8. Add categories back in

df = dd.read_parquet(
    "s3://coiled-datasets/uber-lyft-tlc/",
    storage_options={"anon": True, "region": "us-east-2"},
    columns=["tips", "hvfhs_license_num"],
    index=False,
    engine="fastparquet",
    open_file_options={"precache_options": {"method": "parquet"}},
    categories=["hvfhs_license_num"],
)

Time: 39s

This combines 7. and 3. Now we see that categorisation makes a decent difference, since we don't need to make python strings, and grouping on a code number is much faster too. This also has the best memory footprint (two bytes per value for the categorical column).

Remaining low-hanging fruit?

If 720 files are being processed in 10 workers in 40s, that means very roughly half a second each, assuming the final aggregations are a small fraction of the total. At this point, latency talking with the remote store starts to matter, as the number of bytes in the parquet headers and actual data bytes in the two columns don't account to much against AWS-to-AWS throughput.
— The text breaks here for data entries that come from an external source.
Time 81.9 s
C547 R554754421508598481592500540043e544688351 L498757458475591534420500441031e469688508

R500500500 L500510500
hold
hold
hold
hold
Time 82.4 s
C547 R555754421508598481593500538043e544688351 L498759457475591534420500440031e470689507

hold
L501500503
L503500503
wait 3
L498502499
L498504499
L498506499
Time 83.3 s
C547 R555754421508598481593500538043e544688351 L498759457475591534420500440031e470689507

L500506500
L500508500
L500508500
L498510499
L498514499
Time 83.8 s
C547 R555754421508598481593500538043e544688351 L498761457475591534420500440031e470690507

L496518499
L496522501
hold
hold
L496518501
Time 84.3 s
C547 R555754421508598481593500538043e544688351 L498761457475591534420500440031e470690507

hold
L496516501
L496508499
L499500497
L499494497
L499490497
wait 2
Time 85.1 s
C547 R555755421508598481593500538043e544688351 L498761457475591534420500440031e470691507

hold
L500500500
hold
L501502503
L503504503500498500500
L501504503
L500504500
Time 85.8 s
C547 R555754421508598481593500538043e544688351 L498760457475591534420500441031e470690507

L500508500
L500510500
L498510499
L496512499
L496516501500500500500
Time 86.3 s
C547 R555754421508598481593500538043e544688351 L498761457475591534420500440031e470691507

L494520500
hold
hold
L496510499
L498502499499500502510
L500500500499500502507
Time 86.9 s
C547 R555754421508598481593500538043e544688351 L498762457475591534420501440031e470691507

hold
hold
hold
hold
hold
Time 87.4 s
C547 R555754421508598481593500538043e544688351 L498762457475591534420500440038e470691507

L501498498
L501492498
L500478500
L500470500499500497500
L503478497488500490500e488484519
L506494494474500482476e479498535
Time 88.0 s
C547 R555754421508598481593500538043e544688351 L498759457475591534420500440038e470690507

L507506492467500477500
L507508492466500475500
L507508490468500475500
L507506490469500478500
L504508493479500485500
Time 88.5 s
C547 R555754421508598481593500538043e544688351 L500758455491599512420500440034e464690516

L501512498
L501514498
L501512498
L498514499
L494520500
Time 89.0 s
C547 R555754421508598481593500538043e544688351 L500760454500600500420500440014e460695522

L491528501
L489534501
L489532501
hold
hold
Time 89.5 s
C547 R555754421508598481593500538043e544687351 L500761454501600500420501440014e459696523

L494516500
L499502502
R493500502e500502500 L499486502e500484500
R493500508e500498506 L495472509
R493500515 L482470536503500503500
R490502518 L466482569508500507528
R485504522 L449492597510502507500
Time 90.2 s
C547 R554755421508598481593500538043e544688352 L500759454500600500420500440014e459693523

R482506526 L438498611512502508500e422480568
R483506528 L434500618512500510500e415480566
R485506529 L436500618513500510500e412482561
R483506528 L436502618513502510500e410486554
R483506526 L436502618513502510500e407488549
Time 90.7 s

Doing profiling, it turns out that each task calls fs.info three times per input file: once to check whether it is a file, once to get the file size (so you can read the footer with the parquet metadata) and once when it is opened again to fetch data. s3fs wants to have file information available, so that it can require an ETag match on the target, and avoid corrupted data should the target get overwritten during IO. However, we should be able to cache these details at least for a short time. Right now, it takes about 20% of the running time just to run info, (of worker thread time, according to the Dask profile dashboard) and we can cut that by a factor of 3. s3fs already caches directory listings, but rfsspec does not, and info() bypasses that anyway - so some work to do.

Conclusions

In brief, here I show a few ways in which you can really push performance for a relatively simple load-group-aggregate workflow on dask-dataframe. It turns out that the new pyarrow-strings flag available in dask is not the biggest level that you can pull, and particularly column selection is critical.